1 Introduction
In this section we introduce what Geographic Data Science is. We top it up with a few (optional) further readings for the interested and curious mind.
Slides can be downloaded “here”
From Geographic Information Systems to Geographic Data Science
Geographic Information holds a pivotal position within our modern societies, permeating various aspects of our daily lives. It underpins essential sectors such as housing, transportation, insurance, banking, telecommunications, logistics, energy, retail, agriculture, healthcare, and urban planning. Its significance lies in the capacity to analyze and derive invaluable insights from geo-spatial data, enabling us to make informed decisions and address complex challenges. Proficiency in this field equips individuals with the ability to work with real-world data across multiple domains and tackle diverse problems. Furthermore, it provides the opportunity to acquire essential data science skills and utilize important tools for answering spatial questions. Given its wide-ranging applications and the increasing reliance on location-based information, there is a substantial demand for experts in the geographic information industry, making it a highly sought-after skill set in today’s workforce.
What information does GIS use?
- Data that defines geographical features like roads, rivers
- Soil types, land use, elevation
- Demographics, socioeconomic attributes
- Environmental, climate, air-quality
- Annotations that label features and places
From the real-world to the GIS world
Geographic Data Science
A GIS person typically produces cartographic and analytical products using desktop software. A geospatial data scientist creates code and runs pipelines that produce analytical products and cartographic representations.
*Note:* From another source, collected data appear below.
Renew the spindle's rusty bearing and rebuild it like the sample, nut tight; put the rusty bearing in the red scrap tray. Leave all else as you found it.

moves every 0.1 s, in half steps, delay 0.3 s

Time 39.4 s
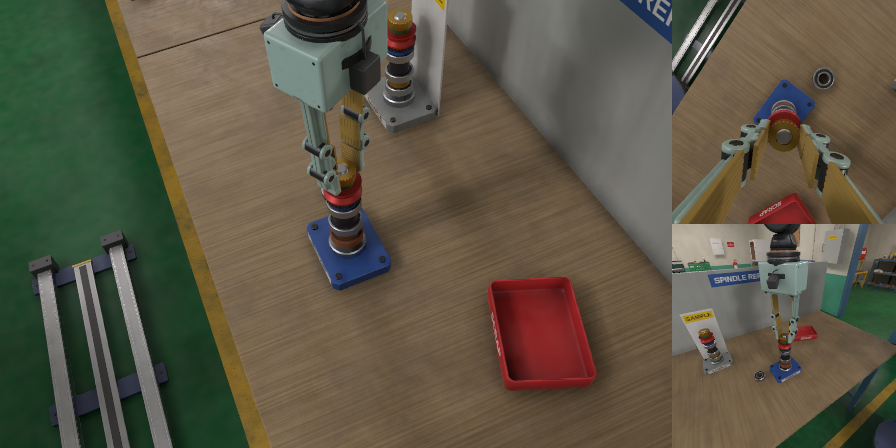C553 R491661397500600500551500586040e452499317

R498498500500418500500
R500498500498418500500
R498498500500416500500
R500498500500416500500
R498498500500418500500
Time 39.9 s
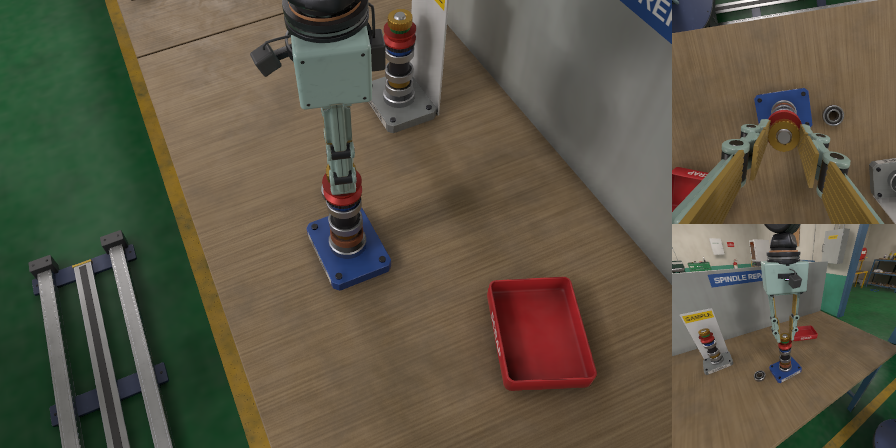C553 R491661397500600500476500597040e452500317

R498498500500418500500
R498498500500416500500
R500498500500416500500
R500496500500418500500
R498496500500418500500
This entails working with real-world data from various domains and tackling a wide range of complex problems. Through this process geospatial data science includes both data science and GIS tools that lead to the analysos of intricate spatial questions effectively. The synergy between CyberGIS and Geographic Data Science is unmistakable, with coding playing a pivotal role in enabling the seamless development of interactive data analysis. By leveraging cutting-edge technologies and innovative methodologies, this symbiotic relationship enhances the accessibility, scalability, and interactivity of geospatial data analysis. Consequently, it opens up new vistas for collaborative research and decision-making processes.
This multifaceted approach equips them with the knowledge and expertise to navigate the intricate world of spatial data analysis and contribute meaningfully to diverse fields where location-based insights are invaluable.
What is Geographic Data Science?
Statistician George Box :
All models are wrong, but some are useful In a similar fashion.
Geographer Keith Ord :
All maps are wrong, but some are useful.
Open Source GIS
Open source Geographic Information Systems (GIS), such as QGIS, have made geographic analysis accessible worldwide. GIS programs tend to emphasize graphical user interfaces (GUIs), with the unintended consequence of discouraging reproducibility (although many can be used from the command line Python + QGIS). R and Python by contrast, emphasizes the command line interface (CLI).
The ‘geodata revolution’ drives demand for high performance computer hardware and efficient, scalable software to handle and extract signal from the noise, to understand and perhaps change the world. Spatial databases enable storage and generation of manageable subsets from the vast geographic data stores, making interfaces for gaining knowledge from them vital tools for the future.
R and Python are both tools with advanced modeling and visualization capabilities.
Open Science
Why do we care about the processes and tools we use when we do computational work? Where do the current paradigm come from? Are we on the verge of a new model? For all of this, we we have two reads to set the tone. Make sure to get those in first thing before moving on to the next bits.
First half of Chapter 1 in “Geographic Data Science with Python” Geographic Thinking for Data Scientists.
The 2018 Atlantic piece “The scientific paper is obsolete” on computational notebooks, by James Somers.
Modern Scientific Tools
Once we know a bit more about why we should care about the tools we use, let’s dig into those that will underpin much of this course. This part is interesting in itself, but will also valuable to better understand the practical aspects of the course. Again, we have two reads here to set the tone and complement the practical introduction we saw in the Hands-on and DIY parts of the previous block. We are closing the circle here:
- Second half of Chapter 1 in “Geographic Data Science with Python” Geographic Thinking for Data Scientists.
Further readings
Watch: Solving Life’s Everyday Problems with Data
“Doing Data Science” by Cathy O’Neil, Rachel Schutt in html or pdf is a general overview of why we needed Data Science and where if came from.
A slightly more technical historical perspective on where Data Science came from and where it might go can be found in David Donoho’s recent overview “50 years of Data Science”.
A geographic take on Data Science, proposing more interaction between Geography and Data Science is Alex Singelton’s and Dani Arribas-Bel’s Geographic Data Science article.